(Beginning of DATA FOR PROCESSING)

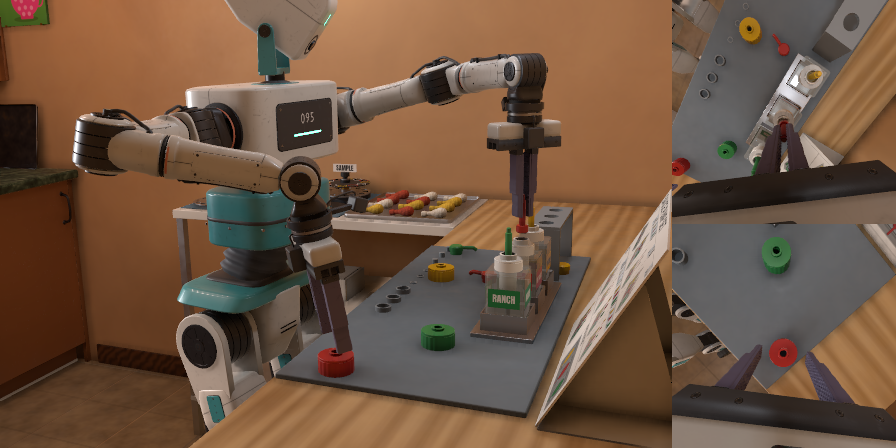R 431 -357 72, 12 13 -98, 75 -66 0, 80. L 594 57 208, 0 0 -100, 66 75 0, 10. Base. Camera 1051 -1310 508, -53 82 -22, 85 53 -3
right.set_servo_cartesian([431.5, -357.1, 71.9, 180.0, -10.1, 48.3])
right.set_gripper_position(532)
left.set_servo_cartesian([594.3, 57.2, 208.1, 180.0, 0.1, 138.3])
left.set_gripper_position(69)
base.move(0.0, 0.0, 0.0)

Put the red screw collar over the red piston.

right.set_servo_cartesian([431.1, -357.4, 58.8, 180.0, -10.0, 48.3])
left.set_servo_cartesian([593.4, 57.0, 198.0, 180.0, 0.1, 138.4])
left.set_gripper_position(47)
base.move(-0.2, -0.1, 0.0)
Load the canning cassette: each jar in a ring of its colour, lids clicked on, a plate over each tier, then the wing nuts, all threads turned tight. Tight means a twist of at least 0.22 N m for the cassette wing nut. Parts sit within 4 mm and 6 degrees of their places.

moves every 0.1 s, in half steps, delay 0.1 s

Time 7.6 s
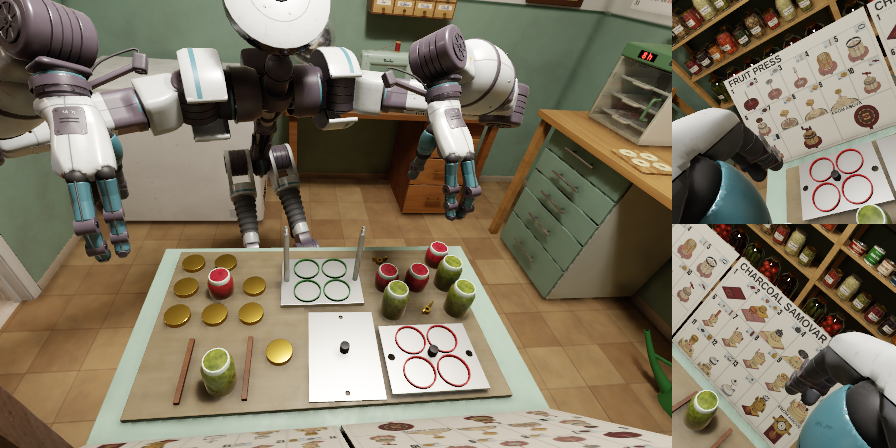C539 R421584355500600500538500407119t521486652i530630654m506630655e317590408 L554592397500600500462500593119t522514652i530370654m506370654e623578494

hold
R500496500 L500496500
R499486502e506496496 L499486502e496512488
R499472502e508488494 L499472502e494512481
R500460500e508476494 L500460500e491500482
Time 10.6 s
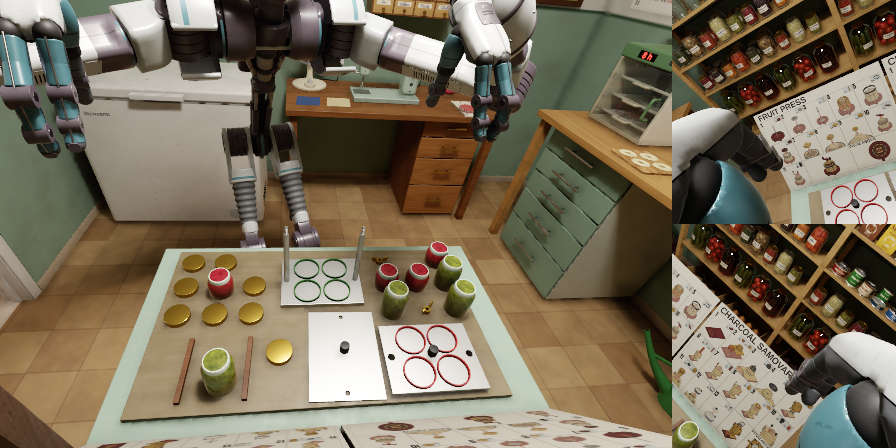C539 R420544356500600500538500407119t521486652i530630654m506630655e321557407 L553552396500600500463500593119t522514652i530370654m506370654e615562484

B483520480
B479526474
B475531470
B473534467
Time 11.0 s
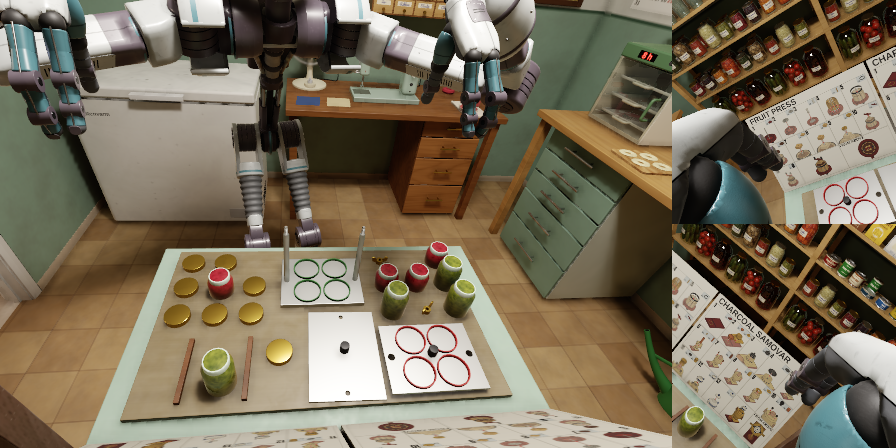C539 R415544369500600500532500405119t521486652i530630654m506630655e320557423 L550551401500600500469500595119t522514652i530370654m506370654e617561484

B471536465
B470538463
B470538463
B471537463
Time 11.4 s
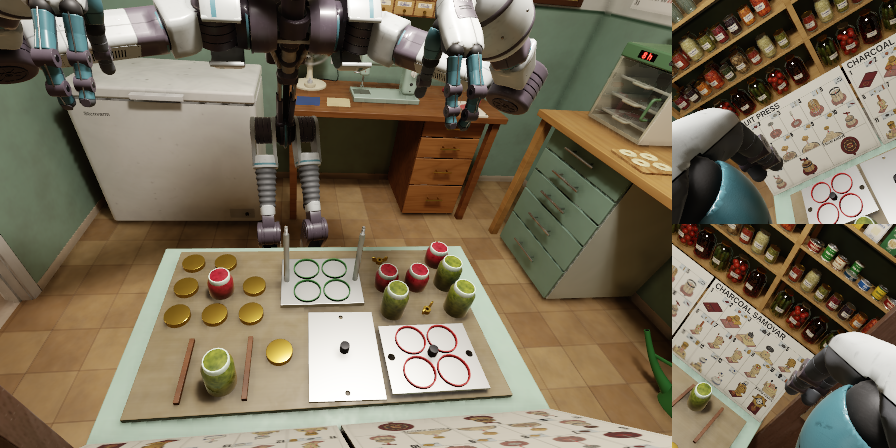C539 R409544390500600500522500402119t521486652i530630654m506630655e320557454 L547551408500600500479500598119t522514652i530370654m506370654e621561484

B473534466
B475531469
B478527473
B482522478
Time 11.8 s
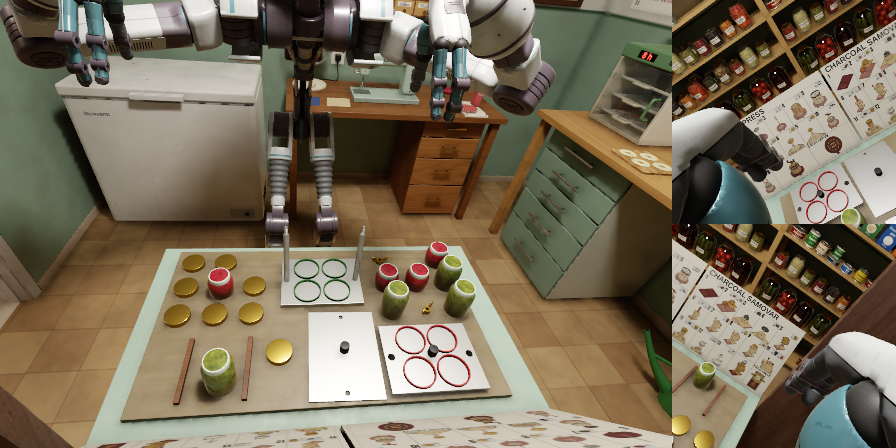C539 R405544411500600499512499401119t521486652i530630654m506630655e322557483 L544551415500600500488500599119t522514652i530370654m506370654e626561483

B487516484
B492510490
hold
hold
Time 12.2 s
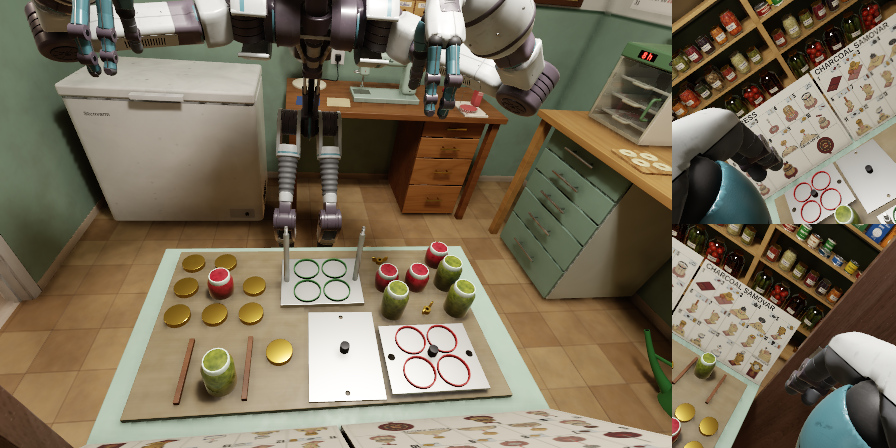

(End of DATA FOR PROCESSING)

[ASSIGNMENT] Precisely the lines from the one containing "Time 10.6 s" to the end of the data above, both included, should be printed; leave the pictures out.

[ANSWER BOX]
Time 10.6 s
C539 R420544356500600500538500407119t521486652i530630654m506630655e321557407 L553552396500600500463500593119t522514652i530370654m506370654e615562484

B483520480
B479526474
B475531470
B473534467
Time 11.0 s
C539 R415544369500600500532500405119t521486652i530630654m506630655e320557423 L550551401500600500469500595119t522514652i530370654m506370654e617561484

B471536465
B470538463
B470538463
B471537463
Time 11.4 s
C539 R409544390500600500522500402119t521486652i530630654m506630655e320557454 L547551408500600500479500598119t522514652i530370654m506370654e621561484

B473534466
B475531469
B478527473
B482522478
Time 11.8 s
C539 R405544411500600499512499401119t521486652i530630654m506630655e322557483 L544551415500600500488500599119t522514652i530370654m506370654e626561483

B487516484
B492510490
hold
hold
Time 12.2 s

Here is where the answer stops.